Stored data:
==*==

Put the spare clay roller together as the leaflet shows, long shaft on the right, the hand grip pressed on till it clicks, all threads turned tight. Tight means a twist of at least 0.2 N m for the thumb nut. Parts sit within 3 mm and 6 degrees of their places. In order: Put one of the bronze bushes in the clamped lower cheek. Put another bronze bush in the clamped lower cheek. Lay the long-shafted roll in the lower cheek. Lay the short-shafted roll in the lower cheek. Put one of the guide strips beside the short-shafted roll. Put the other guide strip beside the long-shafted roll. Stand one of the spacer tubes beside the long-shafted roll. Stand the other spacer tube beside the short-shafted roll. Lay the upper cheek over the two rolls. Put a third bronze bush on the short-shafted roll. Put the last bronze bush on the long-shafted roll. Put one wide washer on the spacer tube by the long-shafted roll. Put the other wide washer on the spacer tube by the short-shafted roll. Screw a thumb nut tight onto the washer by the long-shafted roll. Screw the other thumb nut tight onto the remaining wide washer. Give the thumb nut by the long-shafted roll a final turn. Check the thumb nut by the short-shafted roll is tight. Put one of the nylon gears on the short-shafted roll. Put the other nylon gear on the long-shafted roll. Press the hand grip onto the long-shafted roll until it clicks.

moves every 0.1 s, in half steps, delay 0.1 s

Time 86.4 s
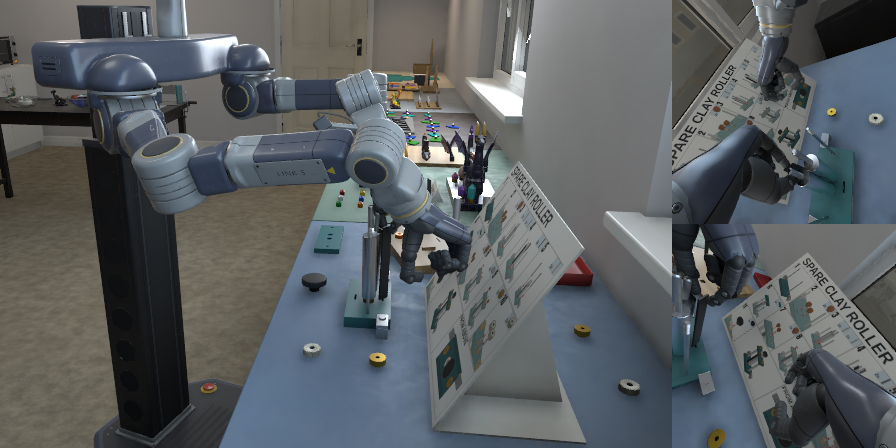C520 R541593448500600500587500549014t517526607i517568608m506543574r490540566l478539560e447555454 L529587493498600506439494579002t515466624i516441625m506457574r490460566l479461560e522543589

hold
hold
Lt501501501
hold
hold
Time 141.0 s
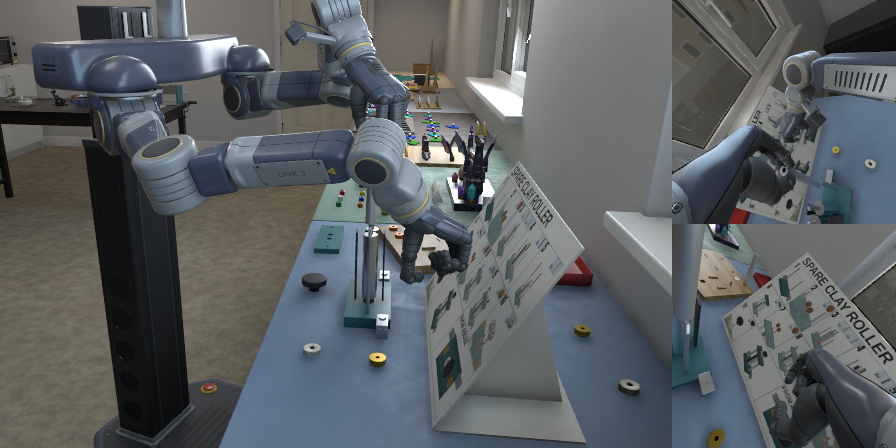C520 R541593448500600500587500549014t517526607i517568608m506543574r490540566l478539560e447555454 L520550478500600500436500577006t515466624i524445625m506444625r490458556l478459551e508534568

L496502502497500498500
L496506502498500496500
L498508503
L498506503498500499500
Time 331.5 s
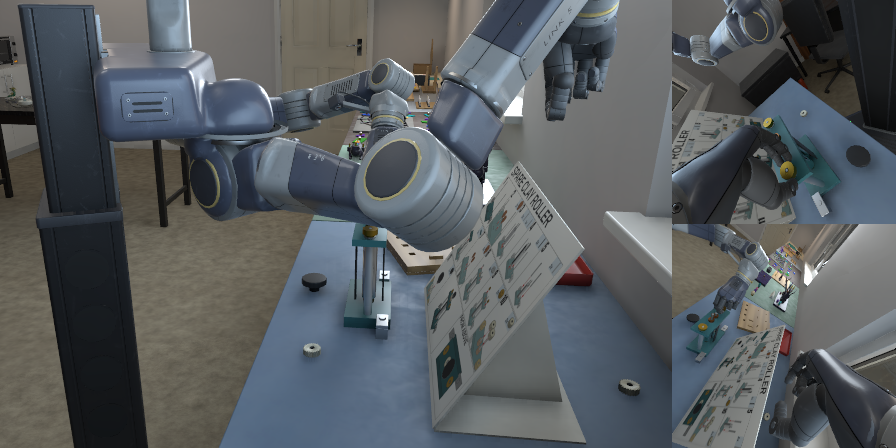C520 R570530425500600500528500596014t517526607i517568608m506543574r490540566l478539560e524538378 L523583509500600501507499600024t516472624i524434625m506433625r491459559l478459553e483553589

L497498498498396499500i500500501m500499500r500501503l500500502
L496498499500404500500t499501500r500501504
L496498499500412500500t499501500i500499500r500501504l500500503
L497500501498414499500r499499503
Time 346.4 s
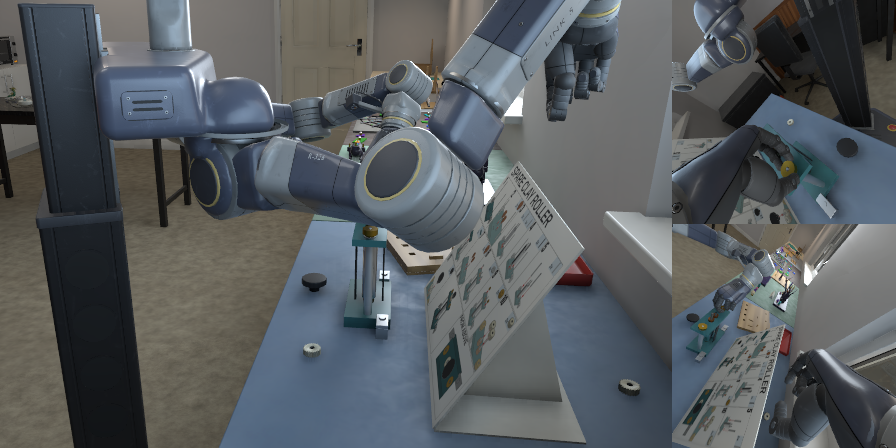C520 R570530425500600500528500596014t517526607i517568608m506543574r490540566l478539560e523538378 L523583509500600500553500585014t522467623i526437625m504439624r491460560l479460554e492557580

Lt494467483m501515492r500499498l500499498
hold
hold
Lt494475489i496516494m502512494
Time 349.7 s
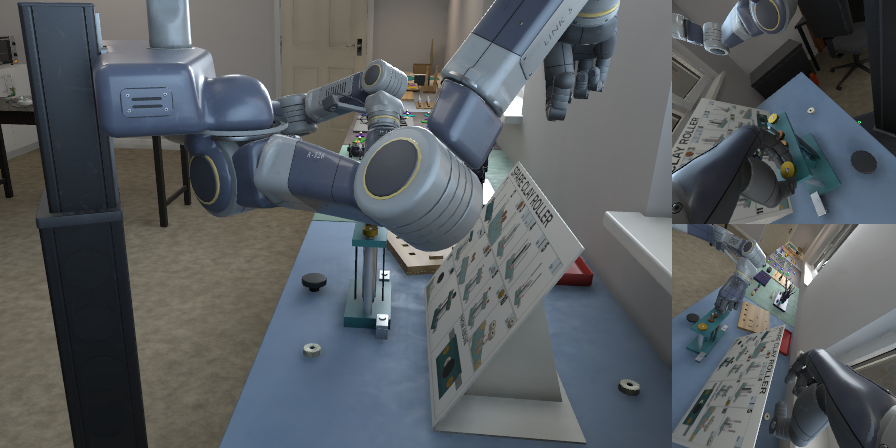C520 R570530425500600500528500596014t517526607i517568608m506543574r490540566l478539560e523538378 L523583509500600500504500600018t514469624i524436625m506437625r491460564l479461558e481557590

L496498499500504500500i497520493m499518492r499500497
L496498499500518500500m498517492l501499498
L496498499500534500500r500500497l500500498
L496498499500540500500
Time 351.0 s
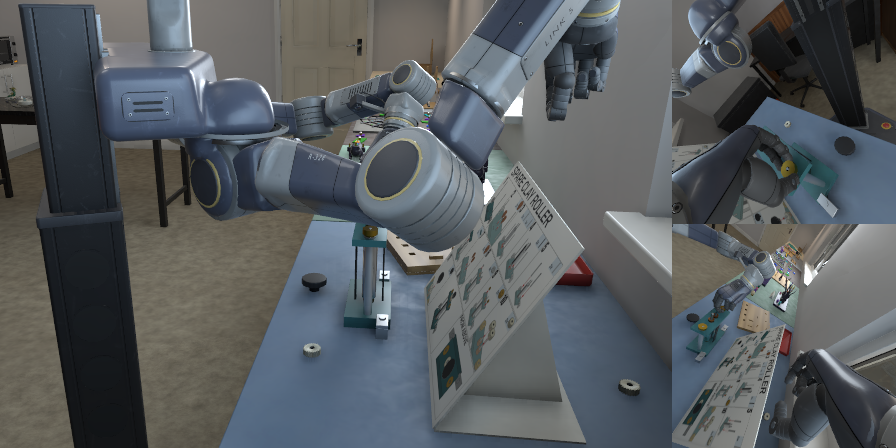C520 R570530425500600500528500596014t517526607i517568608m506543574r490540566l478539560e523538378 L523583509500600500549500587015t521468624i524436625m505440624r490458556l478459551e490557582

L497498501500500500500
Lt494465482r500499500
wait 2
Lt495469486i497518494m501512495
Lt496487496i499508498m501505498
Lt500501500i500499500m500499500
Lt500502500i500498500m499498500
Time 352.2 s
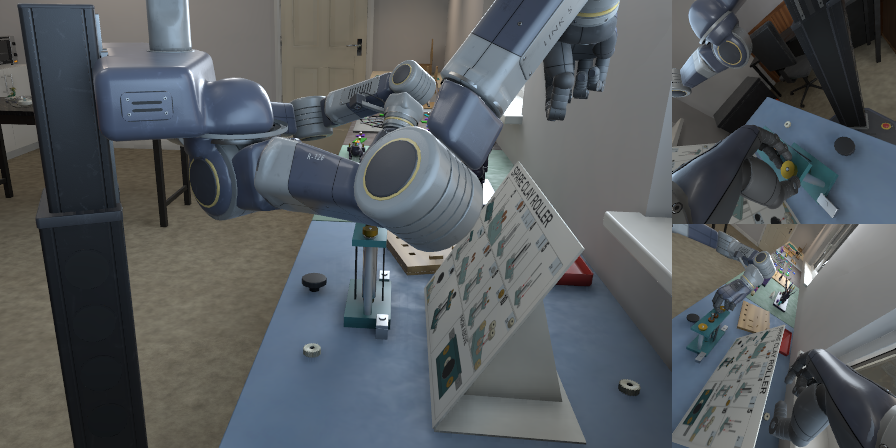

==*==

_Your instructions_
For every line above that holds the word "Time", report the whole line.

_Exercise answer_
Time 86.4 s
Time 141.0 s
Time 331.5 s
Time 346.4 s
Time 349.7 s
Time 351.0 s
Time 352.2 s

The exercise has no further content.